The demands of the Don’t Shoot Coalition, which was formed in the aftermath of Brown’s death, are local and threefold: end racial profiling in the St Louis metro area, bring in better tools to hold law enforcement officers accountable, and build police departments that reflect the communities they serve.

McPhearson said he was not discouraged by the slow and piecemeal progress, legislatively or otherwise, that’s been made in the years since Martin’s death.

“The struggle is long,” he said. “And post-civil rights movement, this is clearly the most activity that you’ve seen from a large swath of the black community, taking interest and actually being very active in the streets and demanding changes. I really don’t think that that’s going to go away.

“I’m not expecting there to be a savior,” McPhearson said. “Change has to come from us.”

‘Trayvon Martin could have been me 35 years ago’

A single gunshot wound to the chest meant Martin would never realize his college dreams.

The teenager was walking back from a convenience store in Sanford, where he had gone to buy a packet of Skittles and a can of iced tea.

Zimmerman, who saw Martin walking through his neighborhood in a now infamous grey hoodie, called 911 and associated the innocent 17-year-old with a recent spate of crime in the gated community he patrolled. He pursued him against the advice of officers who picked up the emergency call and shot him dead from near point-blank range after an altercation.

“He took a life, carelessly and recklessly, and he shouldn’t deserve to have his entire life walking around on the street free,” Sybrina Fulton, Martin’s mother, told the Associated Press on Wednesday. “I just believe that he should be held accountable for what he’s done.”

On Thursday, Obama once again made reference to the case, as Fulton and Trayvon’s father, Tracy, were received at the White House for a Black History Month event.

“Showing all of our kids – all of them, every single day – that their lives matter, that’s part of our task,” Obama said. “Where we are today didn’t come easy. It came through thick and thin.”

Following Zimmerman’s acquittal, Obama unexpectedly compared the 17-year-old to himself at the same age. “Trayvon Martin could have been me 35 years ago,” he said. The president hasn’t said anything quite so strident on the killing of young black men since.

Three years later, the end of the federal investigation into Zimmerman will probably be the final formal attempt for a conviction. Martin’s parents, through their attorney Benjamin Crump, told the Guardian they had no plans to launch a civil claim. Fulton said she would prefer to channel her grief into the foundation she established in her son’s honor. The Trayvon Martin Foundation helps support and advocate for families who have lost children to violence.

Crump himself has gone on to represent the families of Brown and Tamir Rice, the 12-year-old boy shot dead by Cleveland police, whose case has also been taken up by the Black Lives Matter movement.

And though change will certainly be hard-fought, the protesters’ regular marches, “die-ins” and events continue – and their demands are being heard. Earlier this week, the head of the nation’s largest police force, the New York police commissioner, Bill Bratton, told an audience during a Black History Month event that “many of the worst parts of black history would have been impossible without police, too.”

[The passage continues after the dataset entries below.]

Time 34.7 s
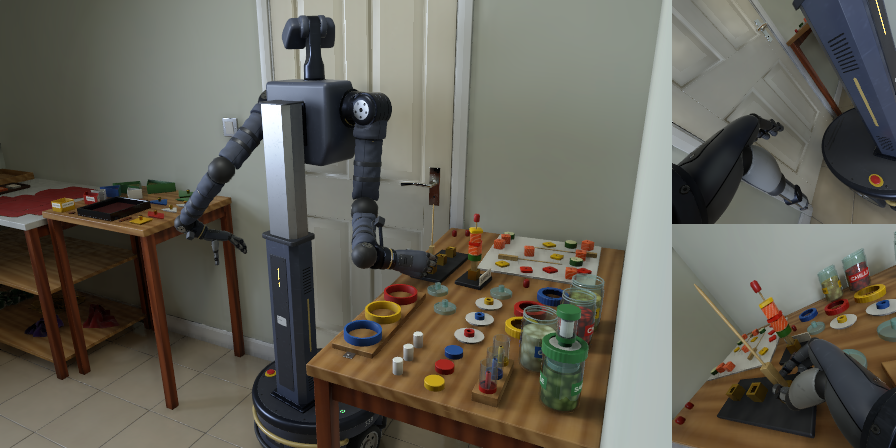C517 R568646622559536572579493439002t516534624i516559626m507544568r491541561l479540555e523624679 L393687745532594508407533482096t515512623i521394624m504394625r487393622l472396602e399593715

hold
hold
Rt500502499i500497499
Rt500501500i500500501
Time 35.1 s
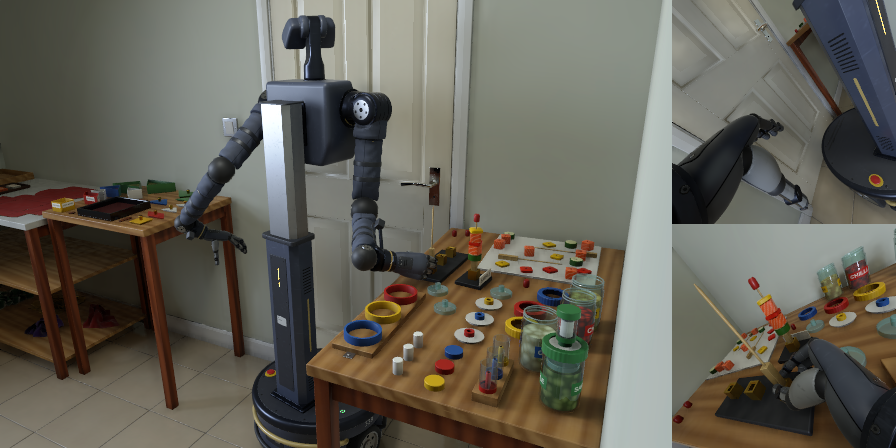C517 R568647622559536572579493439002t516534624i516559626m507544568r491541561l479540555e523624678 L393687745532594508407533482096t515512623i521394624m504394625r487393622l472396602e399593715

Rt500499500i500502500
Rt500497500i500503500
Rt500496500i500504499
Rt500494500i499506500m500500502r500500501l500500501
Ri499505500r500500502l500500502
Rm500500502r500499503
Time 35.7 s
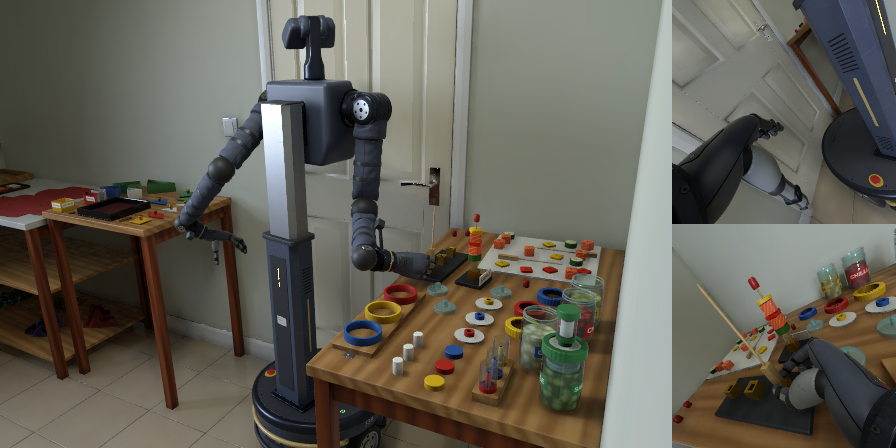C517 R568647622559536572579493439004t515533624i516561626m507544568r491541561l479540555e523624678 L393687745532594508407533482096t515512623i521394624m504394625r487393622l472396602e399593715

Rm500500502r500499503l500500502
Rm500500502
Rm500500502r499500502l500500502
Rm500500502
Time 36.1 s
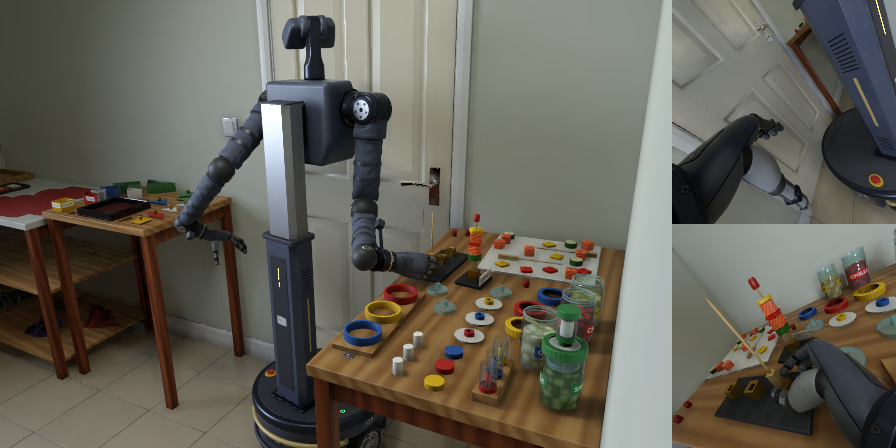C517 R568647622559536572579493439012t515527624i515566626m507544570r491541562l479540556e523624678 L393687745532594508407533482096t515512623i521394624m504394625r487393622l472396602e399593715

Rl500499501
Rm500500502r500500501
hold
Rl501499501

Just days earlier, the director of the FBI, James Comey, acknowledged in a major speech on race and law enforcement that Americans must accept that racism is the country’s “cultural inheritance” and that police officers must “get out of their cars” to overcome deep mistrust between minority communities and officers. During the address, Comey also called for better federal data collection, admitting that he couldn’t say with certainty how many Americans are shot by police each year.

A federal investigation into Brown’s death at the hands of white police officer Darren Wilson is ongoing but news reports indicate the case will result in no prosecution. The Justice Department has also opened an investigation into Garner’s death at the hands of white police officer Daniel Pantaleo.

As Agnew, the Florida activist, said: “This country is not ready to acknowledge that George Zimmerman may have murdered Trayvon Martin and that this country made it possible.”